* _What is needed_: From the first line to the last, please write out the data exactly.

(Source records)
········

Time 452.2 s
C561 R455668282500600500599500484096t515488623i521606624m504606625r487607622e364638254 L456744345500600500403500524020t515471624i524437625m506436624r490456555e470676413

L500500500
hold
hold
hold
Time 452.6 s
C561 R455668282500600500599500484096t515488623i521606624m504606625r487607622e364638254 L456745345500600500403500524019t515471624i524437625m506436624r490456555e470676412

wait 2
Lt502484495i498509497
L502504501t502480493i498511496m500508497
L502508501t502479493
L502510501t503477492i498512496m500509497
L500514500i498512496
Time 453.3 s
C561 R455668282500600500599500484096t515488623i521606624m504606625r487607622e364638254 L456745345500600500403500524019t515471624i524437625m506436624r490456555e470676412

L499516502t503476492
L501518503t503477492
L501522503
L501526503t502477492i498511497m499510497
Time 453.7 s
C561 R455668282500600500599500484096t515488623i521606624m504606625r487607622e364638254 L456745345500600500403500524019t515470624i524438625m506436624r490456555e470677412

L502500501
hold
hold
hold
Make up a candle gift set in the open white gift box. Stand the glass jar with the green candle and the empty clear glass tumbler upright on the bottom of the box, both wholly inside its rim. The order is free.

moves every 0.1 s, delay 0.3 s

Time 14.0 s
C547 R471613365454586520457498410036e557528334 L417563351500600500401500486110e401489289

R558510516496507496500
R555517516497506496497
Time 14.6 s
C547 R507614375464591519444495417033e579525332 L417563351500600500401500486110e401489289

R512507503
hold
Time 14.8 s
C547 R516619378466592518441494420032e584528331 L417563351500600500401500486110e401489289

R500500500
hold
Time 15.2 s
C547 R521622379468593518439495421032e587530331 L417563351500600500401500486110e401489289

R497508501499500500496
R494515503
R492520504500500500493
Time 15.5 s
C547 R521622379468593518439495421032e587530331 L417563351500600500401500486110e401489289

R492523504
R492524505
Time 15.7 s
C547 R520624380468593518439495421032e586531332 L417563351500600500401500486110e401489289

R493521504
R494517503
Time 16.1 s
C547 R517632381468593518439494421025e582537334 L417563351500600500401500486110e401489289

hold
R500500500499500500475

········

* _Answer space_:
Time 452.2 s
C561 R455668282500600500599500484096t515488623i521606624m504606625r487607622e364638254 L456744345500600500403500524020t515471624i524437625m506436624r490456555e470676413

L500500500
hold
hold
hold
Time 452.6 s
C561 R455668282500600500599500484096t515488623i521606624m504606625r487607622e364638254 L456745345500600500403500524019t515471624i524437625m506436624r490456555e470676412

wait 2
Lt502484495i498509497
L502504501t502480493i498511496m500508497
L502508501t502479493
L502510501t503477492i498512496m500509497
L500514500i498512496
Time 453.3 s
C561 R455668282500600500599500484096t515488623i521606624m504606625r487607622e364638254 L456745345500600500403500524019t515471624i524437625m506436624r490456555e470676412

L499516502t503476492
L501518503t503477492
L501522503
L501526503t502477492i498511497m499510497
Time 453.7 s
C561 R455668282500600500599500484096t515488623i521606624m504606625r487607622e364638254 L456745345500600500403500524019t515470624i524438625m506436624r490456555e470677412

L502500501
hold
hold
hold
Make up a candle gift set in the open white gift box. Stand the glass jar with the green candle and the empty clear glass tumbler upright on the bottom of the box, both wholly inside its rim. The order is free.

moves every 0.1 s, delay 0.3 s

Time 14.0 s
C547 R471613365454586520457498410036e557528334 L417563351500600500401500486110e401489289

R558510516496507496500
R555517516497506496497
Time 14.6 s
C547 R507614375464591519444495417033e579525332 L417563351500600500401500486110e401489289

R512507503
hold
Time 14.8 s
C547 R516619378466592518441494420032e584528331 L417563351500600500401500486110e401489289

R500500500
hold
Time 15.2 s
C547 R521622379468593518439495421032e587530331 L417563351500600500401500486110e401489289

R497508501499500500496
R494515503
R492520504500500500493
Time 15.5 s
C547 R521622379468593518439495421032e587530331 L417563351500600500401500486110e401489289

R492523504
R492524505
Time 15.7 s
C547 R520624380468593518439495421032e586531332 L417563351500600500401500486110e401489289

R493521504
R494517503
Time 16.1 s
C547 R517632381468593518439494421025e582537334 L417563351500600500401500486110e401489289

hold
R500500500499500500475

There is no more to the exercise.